Godstrike [PC, Switch]

Godstrike não é o único boss fight centered game que joguei, e tenho achado como existe uma quase tendência de criar jogos tão depurados e tão focados no desafio que cada nível é apenas habitado por um bosso que nos espera para nos derrotar, ou ser derrotado.

É curioso colocar um twin stick shooter bullet hell numa caçada dedicada a jogos soulslike, quando tudo o que têm em comum com o género criado pelo famoso estúdio nipónico é mesmo a dificuldade. Ora não fosse o micro-nicho dos bullet hells um dos poucos redutor ao longo de mais de uma década que manteve o nível elevado de dificuldade old school ao estilo arcade.
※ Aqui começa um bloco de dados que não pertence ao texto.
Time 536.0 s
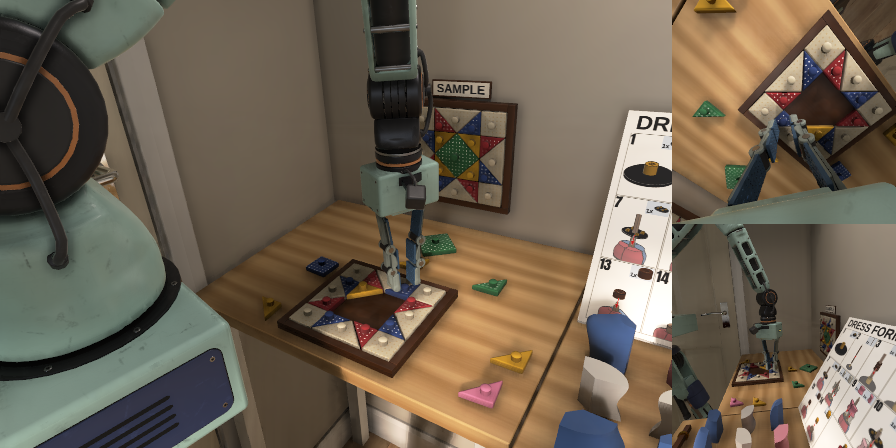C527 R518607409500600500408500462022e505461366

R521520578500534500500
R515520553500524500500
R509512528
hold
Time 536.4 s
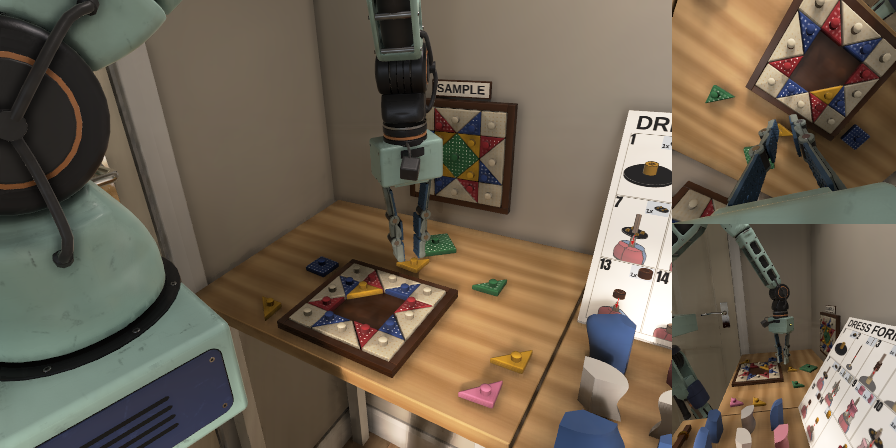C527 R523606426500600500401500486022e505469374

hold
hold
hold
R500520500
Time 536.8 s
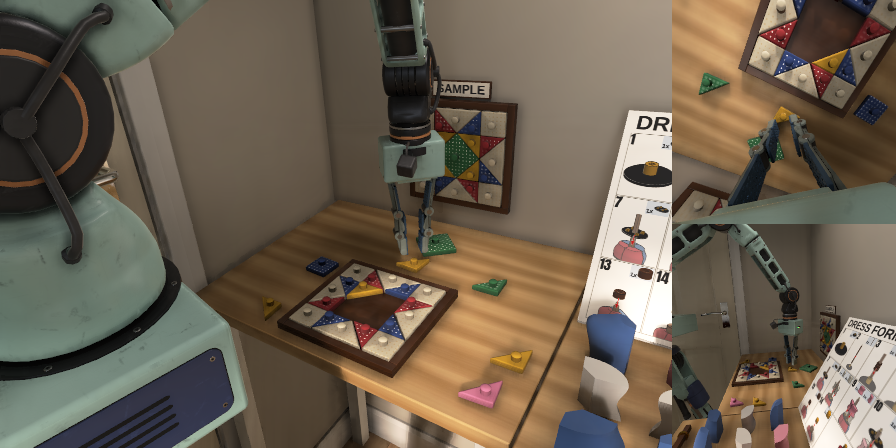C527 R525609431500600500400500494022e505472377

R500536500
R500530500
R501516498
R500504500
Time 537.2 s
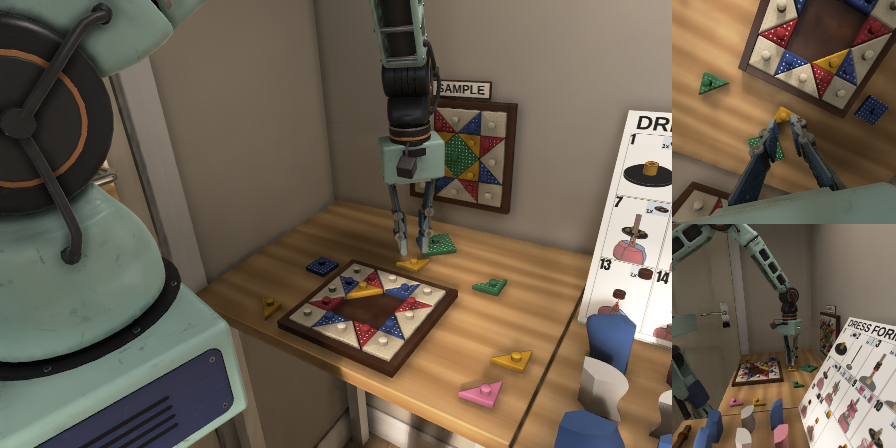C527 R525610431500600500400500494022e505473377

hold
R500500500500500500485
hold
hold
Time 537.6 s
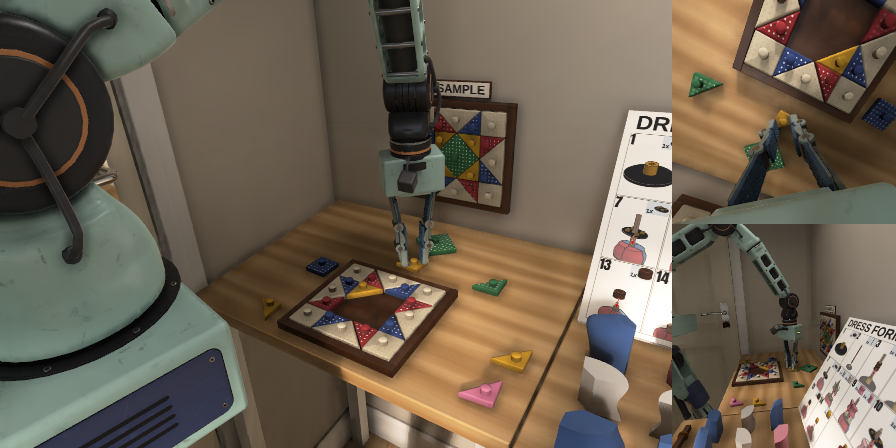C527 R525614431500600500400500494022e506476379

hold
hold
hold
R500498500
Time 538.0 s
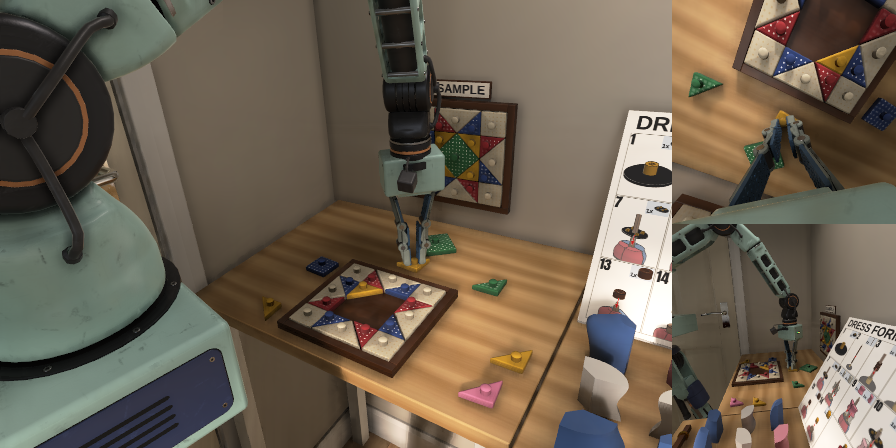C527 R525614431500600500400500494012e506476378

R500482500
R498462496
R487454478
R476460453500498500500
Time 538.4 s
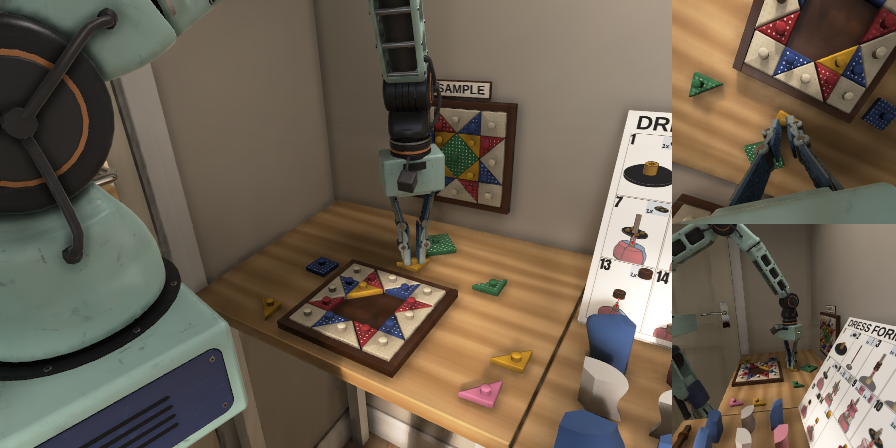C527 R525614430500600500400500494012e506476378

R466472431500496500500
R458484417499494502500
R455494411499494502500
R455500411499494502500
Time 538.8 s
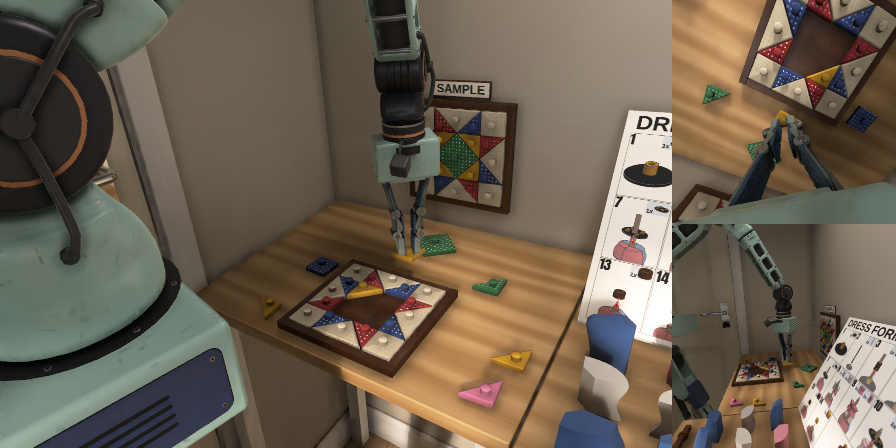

Quanto a Godstrike, desenvolvido pelo estúdio OverPowered Teams, há um toque diferente para tantos outros bullhet hells: é que o tempo é simultaneamente um contra-relógio, mas é também a nossa barra de vida.

Cada combate é um time attack contra o boss, e sempre que levamos dano é o nosso relógio que perde segundos, aproximando-se do fatídico zero. O tempo, em Godstrike, é literalmente vida.

O curioso da dificuldade extrema de Godstrike é que até o tutorial é duro de roer, e vai certamente afastar muita gente que não esteja habituada a este género. O boss do tutorial tem 3 formas distintas, progressivamente mais difíceis (à semelhança dos restantes). Se perdemos muitas vezes podemos baixar a dificuldade, mas até a dificuldade mais baixa é… difícil.

Com uma excelente direcção artística e um foco naquilo que sabe e que quer fazer, Godstrike é uma maravilha indie twin stick shooter, daqueles de arrancar os cabelos de frustração, sem nunca sentirmos que fomos enganados de forma injusta.